Unitree G1 is now in mass production
This is the craziest robot video you will see this week. It’s a humanoid called “Unitree G1”. It’s dancing, jumping, taking leaps, turning around and doing all kinds of gymnastics that we have never seen before. Yes, it is also easily climbing stairs, crossing obstacles and running around like a normal person. At the end of this video, the infamous demo of a person trying to dislodge it, is also here.

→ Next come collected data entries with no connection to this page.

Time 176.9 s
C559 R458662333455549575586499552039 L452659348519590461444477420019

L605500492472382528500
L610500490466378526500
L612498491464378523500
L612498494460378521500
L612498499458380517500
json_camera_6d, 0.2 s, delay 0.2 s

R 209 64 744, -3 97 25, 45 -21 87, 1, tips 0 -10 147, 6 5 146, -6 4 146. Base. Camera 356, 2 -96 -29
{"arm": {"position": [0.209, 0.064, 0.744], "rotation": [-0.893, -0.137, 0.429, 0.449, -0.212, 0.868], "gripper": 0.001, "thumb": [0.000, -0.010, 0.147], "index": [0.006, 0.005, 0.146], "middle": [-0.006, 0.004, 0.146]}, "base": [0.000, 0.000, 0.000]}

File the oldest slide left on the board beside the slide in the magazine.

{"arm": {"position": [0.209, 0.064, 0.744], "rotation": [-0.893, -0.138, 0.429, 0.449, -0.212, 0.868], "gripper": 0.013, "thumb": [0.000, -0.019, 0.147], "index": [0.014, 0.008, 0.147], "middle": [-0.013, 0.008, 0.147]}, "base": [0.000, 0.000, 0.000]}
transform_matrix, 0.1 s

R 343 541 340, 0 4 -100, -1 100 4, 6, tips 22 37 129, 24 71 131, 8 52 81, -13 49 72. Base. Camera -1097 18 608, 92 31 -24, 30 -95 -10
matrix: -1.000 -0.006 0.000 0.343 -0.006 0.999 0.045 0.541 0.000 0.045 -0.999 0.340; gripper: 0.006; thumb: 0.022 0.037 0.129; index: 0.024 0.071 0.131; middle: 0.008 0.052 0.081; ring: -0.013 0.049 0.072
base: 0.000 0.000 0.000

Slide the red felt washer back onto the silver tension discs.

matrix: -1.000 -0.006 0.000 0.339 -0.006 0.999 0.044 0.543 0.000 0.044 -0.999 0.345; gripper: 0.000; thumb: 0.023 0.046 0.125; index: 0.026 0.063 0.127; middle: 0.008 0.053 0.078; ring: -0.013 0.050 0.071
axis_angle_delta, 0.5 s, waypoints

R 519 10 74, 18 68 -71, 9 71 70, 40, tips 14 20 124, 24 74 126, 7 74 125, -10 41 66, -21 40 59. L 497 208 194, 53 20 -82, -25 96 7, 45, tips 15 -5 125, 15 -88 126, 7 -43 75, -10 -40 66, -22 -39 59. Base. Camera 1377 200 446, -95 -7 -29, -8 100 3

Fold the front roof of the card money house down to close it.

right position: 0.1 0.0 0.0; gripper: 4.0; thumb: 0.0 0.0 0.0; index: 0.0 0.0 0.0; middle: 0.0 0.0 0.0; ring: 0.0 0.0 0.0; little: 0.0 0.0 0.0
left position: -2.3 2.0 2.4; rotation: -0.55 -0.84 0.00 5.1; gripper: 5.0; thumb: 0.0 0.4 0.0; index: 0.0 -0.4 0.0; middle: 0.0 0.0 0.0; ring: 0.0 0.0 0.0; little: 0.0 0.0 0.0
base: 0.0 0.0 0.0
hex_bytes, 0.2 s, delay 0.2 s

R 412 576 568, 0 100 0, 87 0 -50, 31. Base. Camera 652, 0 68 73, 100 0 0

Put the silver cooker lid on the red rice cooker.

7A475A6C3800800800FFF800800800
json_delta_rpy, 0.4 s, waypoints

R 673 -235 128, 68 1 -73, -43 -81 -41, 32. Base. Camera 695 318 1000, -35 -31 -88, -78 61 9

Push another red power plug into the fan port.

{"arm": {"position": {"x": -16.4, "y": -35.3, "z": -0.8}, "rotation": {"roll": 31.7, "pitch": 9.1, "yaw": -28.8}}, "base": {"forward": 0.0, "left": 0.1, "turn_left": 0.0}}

It maintains balance like a boss. This crazy video from “Unitree”, a company based in China, really shows us how far the robotics industry is going with the help of “Reinforced learning” or in other words, AI. The G1 is a bipedal humanoid robot, that has human-like abilities and it is made with the intention of helping us out in factories and possibly manage dangerous situations where humans are too valuable to send out to. We all know and have seen these scenarios in various science fiction movies where robots augment the human world with their abilities and intelligence. Sure, there might be concerns that humanoids and their neural systems gain too much intelligence about our world and start “talking to each other” but are we in any position to stop technology from advancing in to the future? And, are we in any position to deny great powers show their technology off? Not really, but technology always has its uses and it seems like the extremely agile and flexible Unitree G1 will have great uses in the real world, especially when it comes to assisting old people and labour in the dangerous factories and industries.
And that’s it for this week’s “World of Tech” which is a truly fascinating world full of science fictions becoming reality at a speed we have never seen before. Have fun, take care and see you in the next one.